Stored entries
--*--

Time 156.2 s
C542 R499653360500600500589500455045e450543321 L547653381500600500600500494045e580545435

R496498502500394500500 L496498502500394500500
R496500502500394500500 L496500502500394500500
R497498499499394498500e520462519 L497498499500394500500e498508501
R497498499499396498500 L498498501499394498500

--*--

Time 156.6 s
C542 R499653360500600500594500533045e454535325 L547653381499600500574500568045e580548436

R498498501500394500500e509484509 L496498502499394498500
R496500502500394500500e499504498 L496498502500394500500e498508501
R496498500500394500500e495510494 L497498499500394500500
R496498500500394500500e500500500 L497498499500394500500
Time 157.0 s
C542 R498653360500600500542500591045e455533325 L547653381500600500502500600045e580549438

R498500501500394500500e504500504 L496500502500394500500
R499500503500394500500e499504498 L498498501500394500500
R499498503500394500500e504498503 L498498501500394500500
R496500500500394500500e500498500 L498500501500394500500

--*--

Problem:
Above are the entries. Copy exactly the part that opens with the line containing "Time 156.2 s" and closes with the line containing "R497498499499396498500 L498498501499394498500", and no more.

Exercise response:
Time 156.2 s
C542 R499653360500600500589500455045e450543321 L547653381500600500600500494045e580545435

R496498502500394500500 L496498502500394500500
R496500502500394500500 L496500502500394500500
R497498499499394498500e520462519 L497498499500394500500e498508501
R497498499499396498500 L498498501499394498500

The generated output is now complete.